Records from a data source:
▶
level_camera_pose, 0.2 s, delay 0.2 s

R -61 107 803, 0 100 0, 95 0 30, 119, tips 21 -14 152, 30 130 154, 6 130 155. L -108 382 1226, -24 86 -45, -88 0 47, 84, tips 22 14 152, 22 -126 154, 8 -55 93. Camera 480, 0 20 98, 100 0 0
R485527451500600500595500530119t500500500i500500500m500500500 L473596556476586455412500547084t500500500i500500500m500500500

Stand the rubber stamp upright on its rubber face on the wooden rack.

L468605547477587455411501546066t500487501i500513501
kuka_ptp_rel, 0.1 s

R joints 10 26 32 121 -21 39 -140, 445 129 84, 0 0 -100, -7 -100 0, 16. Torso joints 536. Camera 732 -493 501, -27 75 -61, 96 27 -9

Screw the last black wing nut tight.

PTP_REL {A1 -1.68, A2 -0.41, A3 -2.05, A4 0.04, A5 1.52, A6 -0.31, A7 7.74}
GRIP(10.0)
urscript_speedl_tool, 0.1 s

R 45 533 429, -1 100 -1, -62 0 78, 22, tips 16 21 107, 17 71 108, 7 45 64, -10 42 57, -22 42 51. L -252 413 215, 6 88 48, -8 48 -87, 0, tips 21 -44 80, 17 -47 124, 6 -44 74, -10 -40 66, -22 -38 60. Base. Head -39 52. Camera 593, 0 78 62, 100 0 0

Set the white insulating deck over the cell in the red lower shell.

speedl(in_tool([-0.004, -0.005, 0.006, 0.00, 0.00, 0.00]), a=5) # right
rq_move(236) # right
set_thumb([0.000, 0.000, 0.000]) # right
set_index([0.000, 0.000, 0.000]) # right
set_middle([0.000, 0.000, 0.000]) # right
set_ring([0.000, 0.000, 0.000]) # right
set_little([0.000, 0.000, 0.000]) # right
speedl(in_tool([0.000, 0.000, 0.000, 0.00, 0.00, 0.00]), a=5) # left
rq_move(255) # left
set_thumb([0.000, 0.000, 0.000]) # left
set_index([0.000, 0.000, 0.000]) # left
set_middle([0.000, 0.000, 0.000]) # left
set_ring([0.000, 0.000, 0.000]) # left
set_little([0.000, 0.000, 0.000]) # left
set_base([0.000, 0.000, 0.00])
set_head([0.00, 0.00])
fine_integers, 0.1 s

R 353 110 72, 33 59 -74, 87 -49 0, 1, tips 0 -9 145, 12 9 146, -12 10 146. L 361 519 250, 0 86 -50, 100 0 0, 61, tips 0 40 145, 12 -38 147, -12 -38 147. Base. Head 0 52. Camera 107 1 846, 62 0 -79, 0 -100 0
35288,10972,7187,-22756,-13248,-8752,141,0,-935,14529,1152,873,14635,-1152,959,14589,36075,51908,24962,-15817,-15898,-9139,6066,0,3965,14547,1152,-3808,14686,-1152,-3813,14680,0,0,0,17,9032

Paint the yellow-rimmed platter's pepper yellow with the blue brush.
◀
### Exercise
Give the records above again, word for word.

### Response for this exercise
level_camera_pose, 0.2 s, delay 0.2 s

R -61 107 803, 0 100 0, 95 0 30, 119, tips 21 -14 152, 30 130 154, 6 130 155. L -108 382 1226, -24 86 -45, -88 0 47, 84, tips 22 14 152, 22 -126 154, 8 -55 93. Camera 480, 0 20 98, 100 0 0
R485527451500600500595500530119t500500500i500500500m500500500 L473596556476586455412500547084t500500500i500500500m500500500

Stand the rubber stamp upright on its rubber face on the wooden rack.

L468605547477587455411501546066t500487501i500513501
kuka_ptp_rel, 0.1 s

R joints 10 26 32 121 -21 39 -140, 445 129 84, 0 0 -100, -7 -100 0, 16. Torso joints 536. Camera 732 -493 501, -27 75 -61, 96 27 -9

Screw the last black wing nut tight.

PTP_REL {A1 -1.68, A2 -0.41, A3 -2.05, A4 0.04, A5 1.52, A6 -0.31, A7 7.74}
GRIP(10.0)
urscript_speedl_tool, 0.1 s

R 45 533 429, -1 100 -1, -62 0 78, 22, tips 16 21 107, 17 71 108, 7 45 64, -10 42 57, -22 42 51. L -252 413 215, 6 88 48, -8 48 -87, 0, tips 21 -44 80, 17 -47 124, 6 -44 74, -10 -40 66, -22 -38 60. Base. Head -39 52. Camera 593, 0 78 62, 100 0 0

Set the white insulating deck over the cell in the red lower shell.

speedl(in_tool([-0.004, -0.005, 0.006, 0.00, 0.00, 0.00]), a=5) # right
rq_move(236) # right
set_thumb([0.000, 0.000, 0.000]) # right
set_index([0.000, 0.000, 0.000]) # right
set_middle([0.000, 0.000, 0.000]) # right
set_ring([0.000, 0.000, 0.000]) # right
set_little([0.000, 0.000, 0.000]) # right
speedl(in_tool([0.000, 0.000, 0.000, 0.00, 0.00, 0.00]), a=5) # left
rq_move(255) # left
set_thumb([0.000, 0.000, 0.000]) # left
set_index([0.000, 0.000, 0.000]) # left
set_middle([0.000, 0.000, 0.000]) # left
set_ring([0.000, 0.000, 0.000]) # left
set_little([0.000, 0.000, 0.000]) # left
set_base([0.000, 0.000, 0.00])
set_head([0.00, 0.00])
fine_integers, 0.1 s

R 353 110 72, 33 59 -74, 87 -49 0, 1, tips 0 -9 145, 12 9 146, -12 10 146. L 361 519 250, 0 86 -50, 100 0 0, 61, tips 0 40 145, 12 -38 147, -12 -38 147. Base. Head 0 52. Camera 107 1 846, 62 0 -79, 0 -100 0
35288,10972,7187,-22756,-13248,-8752,141,0,-935,14529,1152,873,14635,-1152,959,14589,36075,51908,24962,-15817,-15898,-9139,6066,0,3965,14547,1152,-3808,14686,-1152,-3813,14680,0,0,0,17,9032

Paint the yellow-rimmed platter's pepper yellow with the blue brush.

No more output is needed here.